Why Maryland Lawmakers Should Accept the PA Grand Jury’s Recommendations on Priest Abuse

by | August 15, 2018 | Criminal/Sexual Violence

Yesterday, the Commonwealth of Pennsylvania’s Statewide Investigating Grand Jury released a comprehensive report detailing the Catholic Church’s systematic and widespread cover-up of more than 300 Catholic clergy’s sexual abuse of thousands of children.

The report exposes a shameful cover-up by the late Baltimore Cardinal William H. Keeler, which The Baltimore Sun detailed in an article published last night. According to the report, Keeler reassigned a pedophile priest from Harrisburg, Pennsylvania to Baltimore, Maryland where he continued to abuse children.

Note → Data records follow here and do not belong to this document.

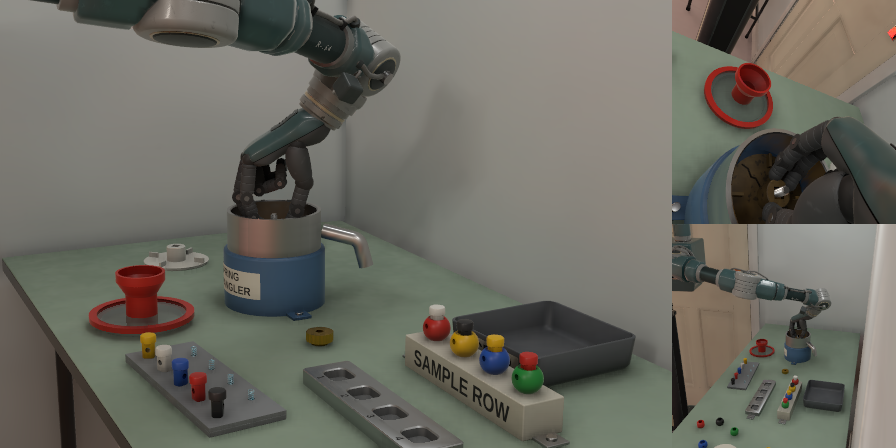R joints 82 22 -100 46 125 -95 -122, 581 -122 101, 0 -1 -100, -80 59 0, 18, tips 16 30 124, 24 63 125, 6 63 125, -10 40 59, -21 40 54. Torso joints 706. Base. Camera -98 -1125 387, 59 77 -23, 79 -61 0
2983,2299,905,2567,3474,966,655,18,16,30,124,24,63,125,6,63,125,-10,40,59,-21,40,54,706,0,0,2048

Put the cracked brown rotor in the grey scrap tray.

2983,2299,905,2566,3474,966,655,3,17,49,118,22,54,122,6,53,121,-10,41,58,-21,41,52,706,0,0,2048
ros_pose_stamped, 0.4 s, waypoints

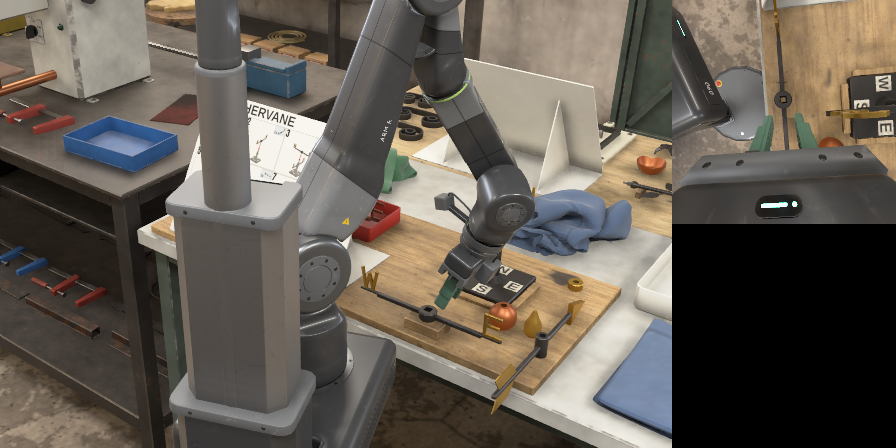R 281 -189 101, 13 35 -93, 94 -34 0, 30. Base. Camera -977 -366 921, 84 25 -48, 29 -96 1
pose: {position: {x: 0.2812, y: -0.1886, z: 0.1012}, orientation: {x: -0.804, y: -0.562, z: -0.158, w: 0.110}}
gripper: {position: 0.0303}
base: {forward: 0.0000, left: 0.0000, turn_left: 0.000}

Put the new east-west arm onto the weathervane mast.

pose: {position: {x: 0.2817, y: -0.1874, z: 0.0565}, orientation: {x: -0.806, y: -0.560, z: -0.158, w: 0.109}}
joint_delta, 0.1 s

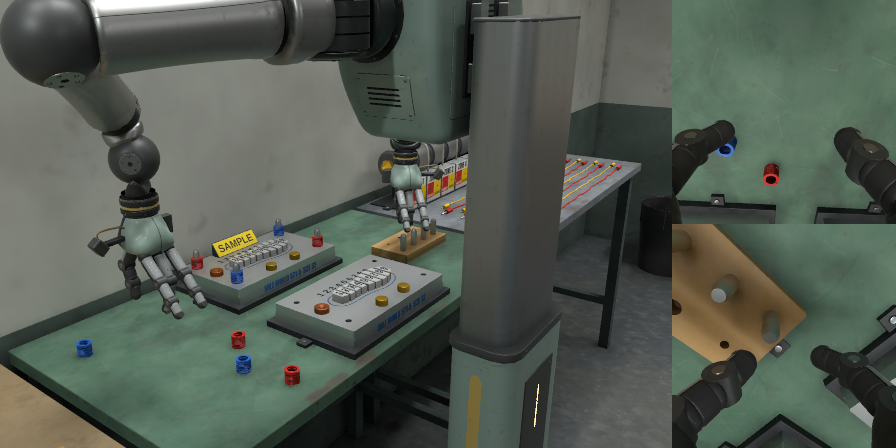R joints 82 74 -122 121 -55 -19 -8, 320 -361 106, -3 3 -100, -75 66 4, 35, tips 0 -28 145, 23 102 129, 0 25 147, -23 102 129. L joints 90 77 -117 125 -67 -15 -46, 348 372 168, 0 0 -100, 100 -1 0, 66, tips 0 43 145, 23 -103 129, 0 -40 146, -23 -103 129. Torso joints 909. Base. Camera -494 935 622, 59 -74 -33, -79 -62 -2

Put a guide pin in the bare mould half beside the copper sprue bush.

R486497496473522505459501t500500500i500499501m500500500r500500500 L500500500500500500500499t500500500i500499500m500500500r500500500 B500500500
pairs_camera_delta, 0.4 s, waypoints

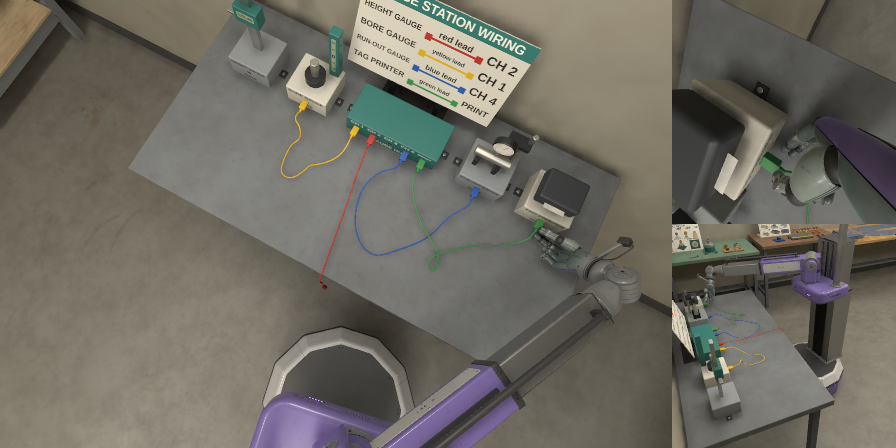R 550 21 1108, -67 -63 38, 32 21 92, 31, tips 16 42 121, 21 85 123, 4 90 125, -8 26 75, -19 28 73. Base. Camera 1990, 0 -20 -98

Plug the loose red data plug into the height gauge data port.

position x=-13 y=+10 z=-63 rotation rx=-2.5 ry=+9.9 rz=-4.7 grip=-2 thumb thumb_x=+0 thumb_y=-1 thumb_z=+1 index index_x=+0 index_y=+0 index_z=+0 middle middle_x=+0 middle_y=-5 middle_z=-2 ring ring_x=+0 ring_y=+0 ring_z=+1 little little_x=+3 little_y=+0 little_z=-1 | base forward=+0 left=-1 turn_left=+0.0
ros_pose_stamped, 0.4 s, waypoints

Unfortunately, the Catholic Church and its pedophile priests have limited liability in Maryland for abused children’s claims against them, as Maryland’s statute of limitations for child sex abuse is among the country’s worst.

Despite the impression among Marylanders who watched The Keepers, a documentary on Netflix, the truth is Maryland lawmakers and the Catholic Church crafted an extension to Maryland’s statute of limitations to help the Church avoid any liability for past crimes and to severely limit the Church’s liability going forward.

As I recently wrote in Sanford Heisler Sharp's “Working for Justice,” the extension to Maryland’s statute of limitations does not apply to victims whose abuse occurred before October 1, 2010. Moreover, the legal hurdles in the new law essentially limit any clergy abuse victim from bringing a claim seven years after their 18th birthday. Because many sexually abused children disclose their sexual abuse after their 25th birthday (and oftentimes in their 30s or 40s), Maryland’s statute of limitations for these victims’ claims currently weigh the protection of the Catholic Church and its pedophile priests over the protection of children and adults abused as children.

The Catholic Church’s power in Maryland is virtually unparalleled. Maryland has hosted one of the few worldwide centers—Saint Luke Institute—where pedophile priests spent days or weeks “healing” before being reassigned to parishes, who were not informed of their history of abuse. To date, the Church has resisted every attempt made by victims to have records regarding pedophile priests turned over from Saint Luke Institute. The Church has also refused to report to the authorities disclosures of child sex abuse at Saint Luke Institute, as required by Maryland law, arguing that the disclosures are protected by the confessor privilege.

Maryland’s Archdiocese attempts to paint itself as charitable by offering victims whose claims are barred a “confidential” mediation process whereby victims are offered a small amount of money in exchange for agreeing to drop their claim(s) and to not seek to compel the Catholic Church to provide any records or other information about their abuse or its cover-up.

After reviewing thousands of pages of documents, including documents regarding abuse in Maryland, the Pennsylvania Statewide Investigating Grand Jury made three recommendations that Maryland lawmakers should follow if they truly want to protect children and bring justice to survivors.

First, Maryland should enact a two-year civil window in which any victim of childhood sexual abuse would be permitted to bring a lawsuit against the Catholic Church or other institution that enabled, facilitated, and/or covered up the abuse;

Second, Maryland should end secret civil settlements like the ones routinely offered by Maryland’s Archdiocese; and,

Finally, Maryland should impose penalties for failing to report sexual abuse.

As a practicing Catholic, I am truly ashamed of how the leadership and advisors of the Catholic Church have chosen, at every turn, to protect themselves at the expense of innocent children. Throughout the day, I have listened as Church officials like Archbishop William E. Lori have uttered hollow “apologies” undoubtedly wordsmithed by attorneys and crisis managers. These officials need to understand, in the words of Fr. Thomas Doyle, that “the Church belongs to the innocent children who fill the pews” and not to the bureaucrats who guard the coffers above all. Like Father Doyle, I pray the Church’s leaders someday find the moral courage to act accordingly.